Supplemental Results: What exactly are they

Forum Moderators: Robert Charlton & goodroi

Message Too Old, No Replies

Supplemental Results: What exactly are they

vite_rts

10:52 am on Oct 4, 2006 (gmt 0)

< For those who are completely new to this topic, Google sometimes returns
a listing on their search results page marked "Supplemental Result' in green
letters. Such results, taken from Google's separate "Supplemental Index" are
the topic of this thread. >

Hi Guys who know

1, Supplemental pages also get cached, I see this

2, Why does a page get marked as supplemental

3, How are supplemental pages treated during keyword search by web user using google search

4, Do supplemental pages get re-spidered

5, Are changes to supplemental pages re cached

6, Does a page stop being supplemental as soon as google system has fresh spider cache to re evaluate the page eg. directory pages initially light on content but now filled with human edited enteries

7, Are the anecdotal stories of 1 year supplemental status true :-)

Cheers

[edited by: tedster at 10:09 am (utc) on Dec. 22, 2006]

tedster

3:10 pm on Oct 4, 2006 (gmt 0)

1. Supplemental pages also get cached.
That is clearly so. Let's clarify this a bit -- it is not a "page" that is marked Supplemental, because there is no technical definition for the word "page". It is a url that is given Supplemental status -- and even more precisely, it is a particular cache DATE for that url. A different cache date of the same url may still appear in the regular search results.
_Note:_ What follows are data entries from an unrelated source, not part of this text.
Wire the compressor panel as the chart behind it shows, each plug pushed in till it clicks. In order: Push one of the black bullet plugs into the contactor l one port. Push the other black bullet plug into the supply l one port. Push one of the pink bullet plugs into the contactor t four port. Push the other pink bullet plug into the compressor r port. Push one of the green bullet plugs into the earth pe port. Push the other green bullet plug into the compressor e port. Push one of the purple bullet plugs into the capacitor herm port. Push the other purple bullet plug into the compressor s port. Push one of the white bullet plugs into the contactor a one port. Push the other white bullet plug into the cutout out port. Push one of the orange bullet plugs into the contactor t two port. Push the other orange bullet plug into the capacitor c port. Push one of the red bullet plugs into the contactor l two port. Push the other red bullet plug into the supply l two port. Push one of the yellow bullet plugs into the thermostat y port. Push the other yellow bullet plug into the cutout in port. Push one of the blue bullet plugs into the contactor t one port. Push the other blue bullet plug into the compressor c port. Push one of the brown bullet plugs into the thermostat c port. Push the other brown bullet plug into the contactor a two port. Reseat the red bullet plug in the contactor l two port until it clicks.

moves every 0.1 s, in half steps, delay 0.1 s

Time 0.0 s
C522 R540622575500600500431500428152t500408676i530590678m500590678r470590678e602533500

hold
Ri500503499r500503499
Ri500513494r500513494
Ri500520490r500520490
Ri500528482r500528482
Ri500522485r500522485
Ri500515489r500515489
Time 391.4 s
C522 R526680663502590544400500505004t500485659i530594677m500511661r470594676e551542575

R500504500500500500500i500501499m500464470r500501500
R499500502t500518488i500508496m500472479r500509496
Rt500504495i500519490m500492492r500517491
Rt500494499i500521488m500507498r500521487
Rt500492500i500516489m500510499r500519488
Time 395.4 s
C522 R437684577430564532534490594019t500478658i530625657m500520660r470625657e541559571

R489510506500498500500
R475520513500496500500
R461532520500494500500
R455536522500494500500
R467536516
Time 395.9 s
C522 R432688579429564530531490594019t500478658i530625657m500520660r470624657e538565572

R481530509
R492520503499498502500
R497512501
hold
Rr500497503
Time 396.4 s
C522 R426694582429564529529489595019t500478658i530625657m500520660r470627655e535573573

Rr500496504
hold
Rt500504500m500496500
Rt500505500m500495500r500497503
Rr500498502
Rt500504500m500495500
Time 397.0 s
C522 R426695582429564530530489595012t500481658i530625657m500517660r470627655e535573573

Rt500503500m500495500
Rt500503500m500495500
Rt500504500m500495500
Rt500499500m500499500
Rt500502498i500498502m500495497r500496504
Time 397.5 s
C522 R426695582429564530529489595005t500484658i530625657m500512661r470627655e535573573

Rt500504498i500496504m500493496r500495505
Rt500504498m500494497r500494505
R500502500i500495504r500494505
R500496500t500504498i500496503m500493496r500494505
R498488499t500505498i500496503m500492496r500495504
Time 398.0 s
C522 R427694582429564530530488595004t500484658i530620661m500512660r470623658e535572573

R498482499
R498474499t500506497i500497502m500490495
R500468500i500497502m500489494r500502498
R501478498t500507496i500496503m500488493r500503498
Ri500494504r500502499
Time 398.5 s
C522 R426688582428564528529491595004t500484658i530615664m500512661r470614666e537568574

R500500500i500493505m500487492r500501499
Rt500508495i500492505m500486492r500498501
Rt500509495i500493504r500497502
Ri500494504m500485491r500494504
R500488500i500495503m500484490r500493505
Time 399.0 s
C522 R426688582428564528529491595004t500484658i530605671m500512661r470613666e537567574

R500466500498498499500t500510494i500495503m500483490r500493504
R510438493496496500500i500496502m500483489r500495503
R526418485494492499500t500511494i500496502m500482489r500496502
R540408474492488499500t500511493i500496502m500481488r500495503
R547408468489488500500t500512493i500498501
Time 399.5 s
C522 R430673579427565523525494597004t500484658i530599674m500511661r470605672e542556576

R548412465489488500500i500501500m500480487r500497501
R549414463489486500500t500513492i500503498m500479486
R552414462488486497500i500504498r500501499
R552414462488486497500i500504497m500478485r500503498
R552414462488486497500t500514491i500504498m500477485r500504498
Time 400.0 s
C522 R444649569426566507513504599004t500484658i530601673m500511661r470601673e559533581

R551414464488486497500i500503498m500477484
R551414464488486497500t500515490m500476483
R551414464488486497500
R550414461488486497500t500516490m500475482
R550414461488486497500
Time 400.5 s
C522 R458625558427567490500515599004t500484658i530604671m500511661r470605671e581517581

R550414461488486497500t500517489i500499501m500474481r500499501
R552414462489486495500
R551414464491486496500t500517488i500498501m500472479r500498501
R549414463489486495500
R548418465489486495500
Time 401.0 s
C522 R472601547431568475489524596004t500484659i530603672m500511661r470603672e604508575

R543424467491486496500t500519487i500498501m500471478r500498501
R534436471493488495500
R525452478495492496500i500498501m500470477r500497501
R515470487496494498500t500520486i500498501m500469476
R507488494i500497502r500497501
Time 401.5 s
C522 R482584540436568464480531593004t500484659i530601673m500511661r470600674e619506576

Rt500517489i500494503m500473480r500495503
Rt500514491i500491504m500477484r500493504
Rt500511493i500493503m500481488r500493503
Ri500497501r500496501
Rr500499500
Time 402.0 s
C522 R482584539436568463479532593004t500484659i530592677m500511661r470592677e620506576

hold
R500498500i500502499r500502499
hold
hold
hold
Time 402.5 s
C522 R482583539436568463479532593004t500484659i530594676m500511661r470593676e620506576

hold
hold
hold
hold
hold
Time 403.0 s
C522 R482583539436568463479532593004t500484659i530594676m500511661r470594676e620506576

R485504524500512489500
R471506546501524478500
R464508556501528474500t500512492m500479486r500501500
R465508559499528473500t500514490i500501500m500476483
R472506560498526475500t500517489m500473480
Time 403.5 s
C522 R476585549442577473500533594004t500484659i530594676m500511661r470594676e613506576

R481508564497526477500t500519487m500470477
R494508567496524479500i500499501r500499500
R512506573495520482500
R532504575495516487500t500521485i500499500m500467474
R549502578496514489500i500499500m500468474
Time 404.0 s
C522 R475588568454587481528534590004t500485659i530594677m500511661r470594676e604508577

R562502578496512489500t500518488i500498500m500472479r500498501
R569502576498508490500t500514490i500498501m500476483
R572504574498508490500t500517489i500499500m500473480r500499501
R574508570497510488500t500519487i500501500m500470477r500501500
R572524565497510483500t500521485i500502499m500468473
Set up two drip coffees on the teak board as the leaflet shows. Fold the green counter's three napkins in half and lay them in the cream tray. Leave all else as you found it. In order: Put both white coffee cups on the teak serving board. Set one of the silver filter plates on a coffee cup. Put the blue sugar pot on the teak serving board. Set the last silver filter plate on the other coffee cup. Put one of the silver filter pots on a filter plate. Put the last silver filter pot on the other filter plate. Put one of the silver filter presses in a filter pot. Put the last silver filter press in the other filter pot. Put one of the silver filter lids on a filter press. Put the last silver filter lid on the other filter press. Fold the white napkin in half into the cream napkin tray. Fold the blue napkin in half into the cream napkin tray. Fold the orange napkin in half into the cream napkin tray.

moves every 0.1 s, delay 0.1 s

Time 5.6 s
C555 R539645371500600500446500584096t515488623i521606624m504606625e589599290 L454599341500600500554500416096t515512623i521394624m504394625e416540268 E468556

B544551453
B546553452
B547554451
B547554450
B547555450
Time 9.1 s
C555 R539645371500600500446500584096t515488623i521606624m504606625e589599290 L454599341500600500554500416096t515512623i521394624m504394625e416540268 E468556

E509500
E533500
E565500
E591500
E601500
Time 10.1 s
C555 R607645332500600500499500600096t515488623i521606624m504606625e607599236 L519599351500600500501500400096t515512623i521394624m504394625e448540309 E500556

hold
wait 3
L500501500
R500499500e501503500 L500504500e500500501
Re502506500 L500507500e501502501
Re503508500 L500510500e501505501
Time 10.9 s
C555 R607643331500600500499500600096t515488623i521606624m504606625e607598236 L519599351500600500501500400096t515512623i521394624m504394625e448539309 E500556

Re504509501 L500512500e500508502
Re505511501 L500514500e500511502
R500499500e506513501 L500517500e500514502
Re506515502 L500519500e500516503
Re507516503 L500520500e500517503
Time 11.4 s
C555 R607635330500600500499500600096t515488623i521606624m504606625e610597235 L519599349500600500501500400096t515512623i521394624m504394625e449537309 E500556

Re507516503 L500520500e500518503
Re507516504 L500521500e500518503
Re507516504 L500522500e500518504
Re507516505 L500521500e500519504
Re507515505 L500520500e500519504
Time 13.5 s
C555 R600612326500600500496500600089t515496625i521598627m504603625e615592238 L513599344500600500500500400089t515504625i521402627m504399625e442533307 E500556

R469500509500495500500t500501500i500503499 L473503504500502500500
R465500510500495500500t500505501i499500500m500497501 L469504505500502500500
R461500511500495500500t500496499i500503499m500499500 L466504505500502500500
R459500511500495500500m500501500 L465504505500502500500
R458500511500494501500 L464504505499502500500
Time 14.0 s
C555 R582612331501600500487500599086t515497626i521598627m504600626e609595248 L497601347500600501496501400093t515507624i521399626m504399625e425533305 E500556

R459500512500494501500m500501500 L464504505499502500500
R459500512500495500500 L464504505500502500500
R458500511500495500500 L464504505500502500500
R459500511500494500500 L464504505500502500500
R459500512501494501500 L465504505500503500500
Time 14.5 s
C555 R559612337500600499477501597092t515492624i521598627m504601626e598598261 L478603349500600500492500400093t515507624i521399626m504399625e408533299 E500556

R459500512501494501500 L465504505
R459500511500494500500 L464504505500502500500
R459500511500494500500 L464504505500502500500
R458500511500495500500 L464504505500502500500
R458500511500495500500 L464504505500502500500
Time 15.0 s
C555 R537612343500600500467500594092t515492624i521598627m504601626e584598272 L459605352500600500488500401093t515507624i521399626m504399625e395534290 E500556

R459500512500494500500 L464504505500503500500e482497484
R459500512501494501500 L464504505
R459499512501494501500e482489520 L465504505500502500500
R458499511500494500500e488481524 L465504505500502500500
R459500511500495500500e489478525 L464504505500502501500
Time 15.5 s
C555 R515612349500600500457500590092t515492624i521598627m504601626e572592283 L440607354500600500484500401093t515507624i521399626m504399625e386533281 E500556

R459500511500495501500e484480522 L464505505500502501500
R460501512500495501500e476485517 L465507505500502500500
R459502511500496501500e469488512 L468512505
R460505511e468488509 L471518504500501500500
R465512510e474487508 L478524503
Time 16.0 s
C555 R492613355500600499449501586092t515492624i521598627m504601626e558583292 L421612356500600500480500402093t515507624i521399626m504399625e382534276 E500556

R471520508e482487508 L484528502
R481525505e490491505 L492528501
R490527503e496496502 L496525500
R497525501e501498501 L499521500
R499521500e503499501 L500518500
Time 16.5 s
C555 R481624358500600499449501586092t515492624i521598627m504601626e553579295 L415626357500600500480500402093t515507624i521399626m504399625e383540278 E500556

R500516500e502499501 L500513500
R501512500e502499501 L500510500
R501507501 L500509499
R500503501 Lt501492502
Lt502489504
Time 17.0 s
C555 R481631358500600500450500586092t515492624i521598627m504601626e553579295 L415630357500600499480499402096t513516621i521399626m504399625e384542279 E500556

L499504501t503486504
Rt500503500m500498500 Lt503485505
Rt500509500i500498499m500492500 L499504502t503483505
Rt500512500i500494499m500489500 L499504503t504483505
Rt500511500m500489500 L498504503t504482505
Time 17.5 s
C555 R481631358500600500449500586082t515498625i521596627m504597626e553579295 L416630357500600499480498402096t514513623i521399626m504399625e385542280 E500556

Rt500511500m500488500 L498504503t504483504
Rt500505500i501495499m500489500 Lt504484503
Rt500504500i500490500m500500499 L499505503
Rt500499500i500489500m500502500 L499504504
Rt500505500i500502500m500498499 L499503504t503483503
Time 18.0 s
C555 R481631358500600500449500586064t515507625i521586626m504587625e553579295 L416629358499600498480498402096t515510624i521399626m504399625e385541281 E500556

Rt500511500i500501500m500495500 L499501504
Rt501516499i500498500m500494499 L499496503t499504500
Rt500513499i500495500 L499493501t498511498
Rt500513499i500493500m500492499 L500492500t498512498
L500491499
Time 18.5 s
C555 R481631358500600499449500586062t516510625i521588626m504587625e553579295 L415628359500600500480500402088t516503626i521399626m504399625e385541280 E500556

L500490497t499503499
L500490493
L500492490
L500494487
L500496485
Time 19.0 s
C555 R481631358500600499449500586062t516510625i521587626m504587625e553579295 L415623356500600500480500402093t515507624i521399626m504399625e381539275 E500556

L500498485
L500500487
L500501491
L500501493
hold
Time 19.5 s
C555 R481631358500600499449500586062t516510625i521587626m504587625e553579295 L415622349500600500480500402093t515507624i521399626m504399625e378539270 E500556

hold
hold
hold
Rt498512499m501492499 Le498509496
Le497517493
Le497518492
2. Why do urls get marked as Supplemental Results?
GoogleGuy's original stated purpose for their Supplemental Index [webmasterworld.com] is "to augment the results for obscure queries." So what does this mean in practice? Here is a summary from g1smd -- factors that my result in a url being placed in the Supplemental Index:

For a page that goes 404 or the domain expires, Google keeps a copy of the very last version of the page that they saw, as a Supplemental Result and show it in the index when the number of other pages returned is low. The cached copy will be quite old.
For a normal site, the current version of the page should be in the normal index, and the previous version of the page is held in the supplemental index.
If you use search terms that match the current content, then you see that current content in the title and snippet, in the cache, and on the live page.
If you search for terms that were only on the old version of the page, then you see those old search terms in the title and snippet, even though they are not in the cache, nor found on the live page. That result will be marked as supplemental.
There are also supplemental results where the result is for duplicate content [webmasterworld.com] [the link goes to a detailed discussion] of whatever Google considers to be the "main" site. These results seemingly hang around forever, with an old cache, a cache that often no longer reflects what is really on the page right now. Usually there is no "normal" result for that duplicate URL - just the old supplemental, based on the old data. On the other hand, the "main" URL will usually have both a normal result and a supplemental result (but not always).
If you have multiple URLs leading to the same content, "duplicate content", some of the URLs will appear as normal results and some will appear as Supplemental Results. The Supplemental Results will hang around for a long time, even if the page is edited or is deleted. Google might filter out some of the duplicates, removing them from their index: in that case what is left might just be a URL that is a Supplemental Result.
The fix for this is to make sure that every page has only one URL that can access it; make sure that any alternatives cannot be indexed. Run Xenu LinkSleuth over the site and make sure that you fix every problem found. Additionally do make sure that you have a site-wide 301 redirect from non-www to www as that is another form of duplicate content waiting to cause you trouble.
Also, make sure that every page has a unique title tag and a unique meta description, as failing to do so is another problem that can hurt a site.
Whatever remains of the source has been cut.